The regional distributions of the 48-h TC track FEs were similar to the 24-h FEs, as shown in Figs. 4d–f. The 72-, 96-, and 120-h FEs were located mainly in the midlatitude zone, as can be seen in Figs. 4g–m. It is remarkable that the FEs of the low-latitude zone for 72, 96, and 120 h are no longer as large as those for 24 h. These characteristics are consistent with those of the error analysis by Chen et al. (2013) for ECMWF-IFS forecasts over WNP: that is, “the relatively large errors were mostly located in two regions. One is the offshore or land area at high-latitudes (25°–40°N, 115°–135°E). The other is the low-latitude area over the western North Pacific (5°–15°N, 130°–155°E).” The position errors of ECMWF-IFS in high latitudes were also larger for longer forecast periods (e.g., 72 h).

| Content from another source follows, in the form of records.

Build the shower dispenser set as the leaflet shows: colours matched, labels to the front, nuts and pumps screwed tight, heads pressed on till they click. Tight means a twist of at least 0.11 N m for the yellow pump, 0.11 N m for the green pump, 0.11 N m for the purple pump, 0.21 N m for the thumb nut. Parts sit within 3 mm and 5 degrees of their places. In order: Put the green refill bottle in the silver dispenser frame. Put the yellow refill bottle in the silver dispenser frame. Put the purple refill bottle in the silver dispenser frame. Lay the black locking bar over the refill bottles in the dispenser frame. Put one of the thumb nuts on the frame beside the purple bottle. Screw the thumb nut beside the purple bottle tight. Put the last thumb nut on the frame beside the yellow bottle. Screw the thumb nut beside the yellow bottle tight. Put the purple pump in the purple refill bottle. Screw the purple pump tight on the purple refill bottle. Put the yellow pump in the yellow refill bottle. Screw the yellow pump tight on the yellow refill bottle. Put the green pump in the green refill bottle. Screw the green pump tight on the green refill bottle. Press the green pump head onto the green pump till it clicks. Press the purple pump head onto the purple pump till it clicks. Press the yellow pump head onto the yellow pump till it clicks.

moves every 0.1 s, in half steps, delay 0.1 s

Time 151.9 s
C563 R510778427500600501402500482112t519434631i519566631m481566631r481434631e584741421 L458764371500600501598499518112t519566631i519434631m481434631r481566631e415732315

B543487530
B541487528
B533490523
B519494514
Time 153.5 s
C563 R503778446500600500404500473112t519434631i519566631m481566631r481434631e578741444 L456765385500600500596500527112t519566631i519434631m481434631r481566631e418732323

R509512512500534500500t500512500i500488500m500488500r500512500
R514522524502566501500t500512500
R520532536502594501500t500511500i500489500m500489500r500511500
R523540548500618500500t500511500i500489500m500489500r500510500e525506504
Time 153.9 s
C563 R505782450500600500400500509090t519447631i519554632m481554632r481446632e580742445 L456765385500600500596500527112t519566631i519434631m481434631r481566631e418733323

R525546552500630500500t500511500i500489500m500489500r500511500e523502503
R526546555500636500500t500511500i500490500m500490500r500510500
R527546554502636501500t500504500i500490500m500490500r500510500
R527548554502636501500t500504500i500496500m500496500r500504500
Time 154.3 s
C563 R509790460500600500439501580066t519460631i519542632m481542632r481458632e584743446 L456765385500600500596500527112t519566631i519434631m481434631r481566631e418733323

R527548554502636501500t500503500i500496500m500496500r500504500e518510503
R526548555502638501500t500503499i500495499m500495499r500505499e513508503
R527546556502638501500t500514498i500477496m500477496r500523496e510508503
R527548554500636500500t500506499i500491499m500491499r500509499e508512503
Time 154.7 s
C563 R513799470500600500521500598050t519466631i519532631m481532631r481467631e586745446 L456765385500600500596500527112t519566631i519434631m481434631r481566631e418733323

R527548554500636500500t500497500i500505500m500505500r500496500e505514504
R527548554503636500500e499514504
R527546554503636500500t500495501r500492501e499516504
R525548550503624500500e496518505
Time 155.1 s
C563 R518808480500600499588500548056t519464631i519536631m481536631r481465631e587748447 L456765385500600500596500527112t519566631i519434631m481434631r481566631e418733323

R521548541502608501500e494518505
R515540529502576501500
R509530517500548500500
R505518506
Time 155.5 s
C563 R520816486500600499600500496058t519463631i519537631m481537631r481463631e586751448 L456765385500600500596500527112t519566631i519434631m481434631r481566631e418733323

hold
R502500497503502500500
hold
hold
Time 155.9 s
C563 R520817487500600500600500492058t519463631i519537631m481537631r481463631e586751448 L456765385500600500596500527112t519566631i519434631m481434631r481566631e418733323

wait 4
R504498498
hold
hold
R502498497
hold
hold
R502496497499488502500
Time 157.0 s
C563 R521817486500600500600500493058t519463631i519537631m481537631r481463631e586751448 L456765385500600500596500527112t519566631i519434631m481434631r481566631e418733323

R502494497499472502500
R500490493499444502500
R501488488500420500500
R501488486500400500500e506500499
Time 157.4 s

d. Cyclone displacement errors
A quantitative analysis analogous to Fig. 5 in Colle and Charles (2011) is performed. Figure 5 presents the position-error histograms of the forecast position relative to the observed position at each lead time level for three official forecasts, aiming to analyze the distribution of displacement errors of a given forecast. For CMA, the forecast cyclones are shifted in a southeasterly direction within 24 h, and then in a southwesterly direction from 48 to 120 h. The value of the relative position bias was 15 km at 24 h, 30 km at 48 h, 53 km at 72 h, 126 km at 96 h, and 201 km at 120 h. For RSMC-Tokyo, the forecast cyclones basically shifted in a southwesterly direction within 72 h. The values of the relative position bias were 13 km at 24 h, 33 km at 48 h, and 71 km at 72 h for RSMC-Tokyo, slightly smaller than that for CMA at 24 h and larger than that for CMA at 48 and 72 h. Both CMA and RSMC-Tokyo showed the variety of systematic biases increasing with lead time.
JTWC showed its own respective characteristics of systematic bias. The direction of the systematic bias for JTWC spread to the southeast within 48 h and then turned toward the southwest from 72 to 120 h, and the value reached about 20 km at 48 h and 70 km at 120 h. The values of JTWC’s systematic biases were significantly smaller than those for CMA and RSMC-Tokyo at each lead time level, which means JTWC did not show obvious systematic bias compared with the other two official forecasts.
e. Translational speed and direction biases
Figure 6 shows scatterplots of ATEs and CTEs for the three operational centers’ 24-, 48-, 72-, 96-, and 120-h TC track forecasts, as well as the probability ellipses that theoretically contain 90% of the FEs associated with a bivariate normal distribution. The mean FEs were relatively small (Table 1). However, t-test results at the 0.05 significance level revealed that the TC track forecasts issued by the three centers contained significant translational speed and direction biases for most of the forecast lead times (please see Table 1, FEs in bold).
A positive (negative) CTE indicates displacement to the right (left) of the observed track, and a positive (negative) ATE indicates that the forecasting system is moving the TC too quickly (slowly). It can be seen from Fig. 6 that for all of the forecast lead times, the major axis of the probability ellipse was in a northeast–southwest orientation. This meant that the majority of the FEs were combinations of slow and left-of-track or fast and right-of-track biases. It should also be noted that the major axis of the ellipse formed an acute angle with the y axis, and the ratio of the lengths of the major to minor axes increased continuously with time, except for JTWC at 120 h. This indicated that the majority of the track forecasts made by the three operational centers contained the characteristics of small translational direction biases but large translational speed biases, and these characteristics became more apparent with longer forecast lead times.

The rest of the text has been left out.